Practical Implications For Leaders and Developing Leaders
The influence of ideology on what we consider to be effective leadership traits and behaviors is important, because the ideology is hidden from you. You won’t see it unless you look. The risk is that if you don’t look, you will adopt an understanding of leadership that is incomplete, partly incorrect, and excludes certain pathways to effective leadership.
For example, many leadership experts contend that leadership is not about power. Is that really true across all settings? No. It is an ideological position of today’s current culture, but it is not reflective of how leadership has been though of in the past. Power is an important tool for leaders, and while it may be the case that leadership based ONLY on the use of threat, power, coercion and other currently out of favor tools, is exceedingly limited and hard to sustain, it’s not to say that power and its use is irrelevant to effective leadership. It IS relevant.
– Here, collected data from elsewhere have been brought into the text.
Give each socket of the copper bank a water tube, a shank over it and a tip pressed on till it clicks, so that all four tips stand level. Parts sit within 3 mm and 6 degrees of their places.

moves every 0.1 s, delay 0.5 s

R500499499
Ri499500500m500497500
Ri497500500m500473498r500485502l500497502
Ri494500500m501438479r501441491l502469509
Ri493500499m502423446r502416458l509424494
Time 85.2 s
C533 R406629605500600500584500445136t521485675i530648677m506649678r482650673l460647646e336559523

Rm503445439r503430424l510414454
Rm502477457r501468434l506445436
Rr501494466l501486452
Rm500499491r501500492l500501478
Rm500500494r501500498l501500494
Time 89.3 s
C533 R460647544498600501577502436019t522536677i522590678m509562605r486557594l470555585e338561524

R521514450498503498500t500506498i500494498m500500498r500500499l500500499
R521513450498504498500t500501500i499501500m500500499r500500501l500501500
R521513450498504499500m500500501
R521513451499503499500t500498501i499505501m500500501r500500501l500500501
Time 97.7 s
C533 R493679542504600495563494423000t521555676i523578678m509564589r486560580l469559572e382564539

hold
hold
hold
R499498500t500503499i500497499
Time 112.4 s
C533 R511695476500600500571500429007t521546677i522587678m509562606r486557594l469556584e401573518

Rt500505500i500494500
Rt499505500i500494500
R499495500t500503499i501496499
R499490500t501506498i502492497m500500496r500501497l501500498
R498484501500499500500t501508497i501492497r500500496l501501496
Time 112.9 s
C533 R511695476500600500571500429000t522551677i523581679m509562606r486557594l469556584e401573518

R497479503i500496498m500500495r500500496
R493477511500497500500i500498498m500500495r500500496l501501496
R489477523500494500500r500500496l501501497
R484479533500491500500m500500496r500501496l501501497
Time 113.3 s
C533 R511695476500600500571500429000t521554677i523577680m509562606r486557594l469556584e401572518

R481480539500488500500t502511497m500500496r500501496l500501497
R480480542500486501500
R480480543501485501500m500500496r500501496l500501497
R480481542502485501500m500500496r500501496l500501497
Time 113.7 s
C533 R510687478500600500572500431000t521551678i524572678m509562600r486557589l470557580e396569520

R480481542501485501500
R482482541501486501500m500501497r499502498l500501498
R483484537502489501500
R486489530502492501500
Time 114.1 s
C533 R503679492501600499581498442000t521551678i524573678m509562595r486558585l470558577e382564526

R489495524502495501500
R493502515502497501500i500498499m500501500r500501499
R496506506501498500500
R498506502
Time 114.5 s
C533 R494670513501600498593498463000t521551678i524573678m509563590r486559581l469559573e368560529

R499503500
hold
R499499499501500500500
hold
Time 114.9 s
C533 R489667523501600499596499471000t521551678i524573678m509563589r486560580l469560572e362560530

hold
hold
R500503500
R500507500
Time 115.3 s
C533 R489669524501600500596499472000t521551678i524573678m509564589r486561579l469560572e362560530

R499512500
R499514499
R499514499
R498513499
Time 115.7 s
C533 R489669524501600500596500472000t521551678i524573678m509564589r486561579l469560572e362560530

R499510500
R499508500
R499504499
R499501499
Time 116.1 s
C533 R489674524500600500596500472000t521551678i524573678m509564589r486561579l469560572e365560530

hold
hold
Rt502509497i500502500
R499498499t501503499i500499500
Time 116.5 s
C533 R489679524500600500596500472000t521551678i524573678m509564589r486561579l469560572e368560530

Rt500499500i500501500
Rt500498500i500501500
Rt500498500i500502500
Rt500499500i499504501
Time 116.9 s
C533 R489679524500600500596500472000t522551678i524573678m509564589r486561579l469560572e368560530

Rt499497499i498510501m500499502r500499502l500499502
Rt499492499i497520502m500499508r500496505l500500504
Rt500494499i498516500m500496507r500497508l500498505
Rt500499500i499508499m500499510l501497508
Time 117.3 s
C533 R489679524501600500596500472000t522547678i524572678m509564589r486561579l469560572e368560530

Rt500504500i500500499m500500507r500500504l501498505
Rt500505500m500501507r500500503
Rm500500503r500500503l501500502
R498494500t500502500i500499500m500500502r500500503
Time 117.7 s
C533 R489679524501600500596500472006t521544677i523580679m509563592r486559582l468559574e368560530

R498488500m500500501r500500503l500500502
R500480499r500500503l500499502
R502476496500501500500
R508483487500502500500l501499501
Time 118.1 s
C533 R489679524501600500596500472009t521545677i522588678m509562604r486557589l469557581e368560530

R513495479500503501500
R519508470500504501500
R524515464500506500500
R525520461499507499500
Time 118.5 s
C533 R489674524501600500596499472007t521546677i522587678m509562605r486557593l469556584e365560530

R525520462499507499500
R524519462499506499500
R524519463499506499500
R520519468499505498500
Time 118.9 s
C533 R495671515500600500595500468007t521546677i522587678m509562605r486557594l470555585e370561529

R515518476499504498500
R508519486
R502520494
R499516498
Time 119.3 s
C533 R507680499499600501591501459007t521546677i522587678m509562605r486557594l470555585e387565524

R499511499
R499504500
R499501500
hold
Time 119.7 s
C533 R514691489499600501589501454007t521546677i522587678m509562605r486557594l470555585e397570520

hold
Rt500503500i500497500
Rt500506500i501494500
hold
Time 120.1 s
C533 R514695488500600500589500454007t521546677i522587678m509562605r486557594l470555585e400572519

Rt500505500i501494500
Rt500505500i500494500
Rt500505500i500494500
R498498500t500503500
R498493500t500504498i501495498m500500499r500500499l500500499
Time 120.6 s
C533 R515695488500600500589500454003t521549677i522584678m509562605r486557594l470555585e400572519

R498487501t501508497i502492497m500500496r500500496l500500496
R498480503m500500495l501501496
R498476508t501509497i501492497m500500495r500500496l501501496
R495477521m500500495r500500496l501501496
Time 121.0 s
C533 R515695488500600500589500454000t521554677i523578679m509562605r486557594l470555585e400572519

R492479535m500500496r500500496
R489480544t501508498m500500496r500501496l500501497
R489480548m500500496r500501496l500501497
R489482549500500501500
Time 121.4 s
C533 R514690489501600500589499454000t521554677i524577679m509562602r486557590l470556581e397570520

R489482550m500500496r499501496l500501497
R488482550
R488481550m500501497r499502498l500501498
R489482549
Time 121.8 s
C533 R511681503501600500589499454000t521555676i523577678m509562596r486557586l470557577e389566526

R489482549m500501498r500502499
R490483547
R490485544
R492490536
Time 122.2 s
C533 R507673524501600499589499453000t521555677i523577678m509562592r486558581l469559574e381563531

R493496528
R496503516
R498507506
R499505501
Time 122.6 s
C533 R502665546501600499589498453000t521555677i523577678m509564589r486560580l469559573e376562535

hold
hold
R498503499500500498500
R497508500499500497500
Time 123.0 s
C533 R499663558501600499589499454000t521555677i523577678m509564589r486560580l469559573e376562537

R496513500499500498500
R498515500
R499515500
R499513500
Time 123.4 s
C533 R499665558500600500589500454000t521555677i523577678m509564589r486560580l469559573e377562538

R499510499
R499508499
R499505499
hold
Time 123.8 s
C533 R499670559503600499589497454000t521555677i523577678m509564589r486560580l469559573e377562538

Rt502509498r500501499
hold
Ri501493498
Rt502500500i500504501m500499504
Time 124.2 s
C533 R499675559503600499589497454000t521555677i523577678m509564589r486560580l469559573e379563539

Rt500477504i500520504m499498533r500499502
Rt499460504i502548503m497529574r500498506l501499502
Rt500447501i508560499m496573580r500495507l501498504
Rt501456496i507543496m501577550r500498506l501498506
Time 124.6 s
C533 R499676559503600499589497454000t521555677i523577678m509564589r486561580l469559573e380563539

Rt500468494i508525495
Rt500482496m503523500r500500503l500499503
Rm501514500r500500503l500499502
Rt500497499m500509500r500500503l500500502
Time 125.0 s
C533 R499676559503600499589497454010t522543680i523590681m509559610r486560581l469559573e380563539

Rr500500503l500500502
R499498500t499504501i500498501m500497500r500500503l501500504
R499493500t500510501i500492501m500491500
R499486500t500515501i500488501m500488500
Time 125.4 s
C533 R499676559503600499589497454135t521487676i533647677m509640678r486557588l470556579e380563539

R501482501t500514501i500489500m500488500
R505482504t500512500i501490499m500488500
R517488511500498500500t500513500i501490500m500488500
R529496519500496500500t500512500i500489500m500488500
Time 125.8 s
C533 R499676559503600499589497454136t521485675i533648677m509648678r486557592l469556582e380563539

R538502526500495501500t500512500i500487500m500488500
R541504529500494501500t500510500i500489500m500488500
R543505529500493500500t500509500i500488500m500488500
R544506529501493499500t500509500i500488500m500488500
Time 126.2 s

The problem occurs when a leader throws out a tool that could otherwise be useful simply because he or she is influenced by the current ideology. Should a leader refuse to use his or her formal power and authority because experts explain that power and authority are not “part of leadership”? No. In fact, a leader who completely refuses to use formal power is going to be far less effective than a leader who uses power and authority when it is required.
Summary:
The upshot is that leaders need to understand that our thinking (and the leader’s thinking) about leadership is conditioned by ideology and values and beliefs, possibly far more than it is affected by what really works and doesn’t work. When you read about leadership, it’s good to ask: “What is this person’s underlying set of beliefs and values (ideology), and how does it affect what he or she is telling me I should be doing to be a successful leader.”
Do not prematurely exclude some leadership behaviors across the board without thinking about whether they may be appropriate in some contexts (however limited), and without thinking about how and when “disfavored” leadership techniques WILL work.